Thanks, Sheila.
I'd like to add to that.
I know Ilisaqsivik isn't here to speak, but they're a great example of true Inuit Qaujimajatuqangit resiliency and creativity and being resourceful. They opened a hotel in order to support themselves financially. The Ilisaqsivik wellness centre in Clyde River is run by an executive director, and I believe they have over 50 staff at this point now. They run all those great kinds of programs. It's amazing. There's everything from youth programs to training counsellors in the territories.
We have a large group of Inuktitut-speaking counsellors in various communities around the territory. They're a crisis response team, certainly at least in the Baffins. Sometimes they go west as well. However, in order to do so, they had to open a hotel to support themselves financially, because the funding is not necessarily guaranteed every year, and they wanted to maintain their programs. They're very creative, with a brilliant executive director. They've done wonderful things.
The challenging part of all of that, though, is that we could all learn from Jakob Gearheard and his team who have done this, but we kind of operate in vacuums. It is partly because of isolation, which you're familiar with. That's where we want to take the expertise of someone like Jakob and his team and share it with other communities that might like to do the same thing but that don't really know how they did that—what steps they took, and what they would do next time to simplify it for the next people.
There is a lot of programming going on.

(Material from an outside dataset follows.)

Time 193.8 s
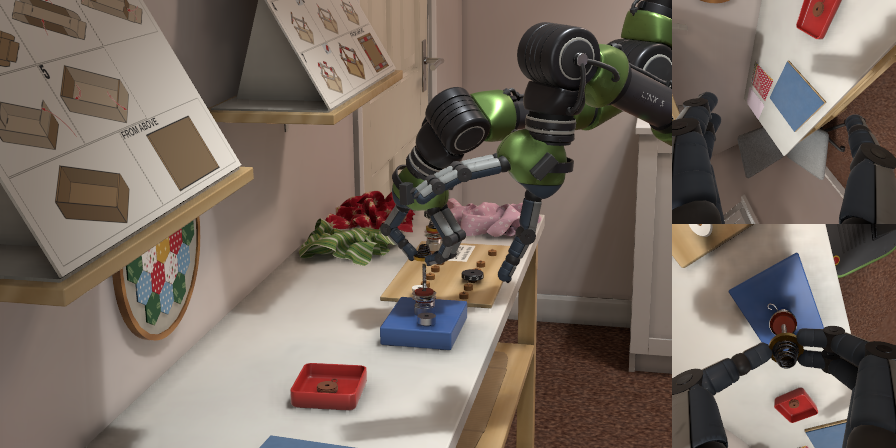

There are possibilities.
The last thing I would add is that sometimes it's the way we have to apply for the funding that's the greatest challenge. It's not that the funding is not available necessarily, but that maybe you have to be registered with legal registries in Nunavut to apply for funding and you don't know how to do that. Sometimes it's just the hurdles of paperwork and red tape that really restrict what a community wants, or perhaps the funding is so narrowly focused that although what people want to apply for is what the community needs, they can't access it.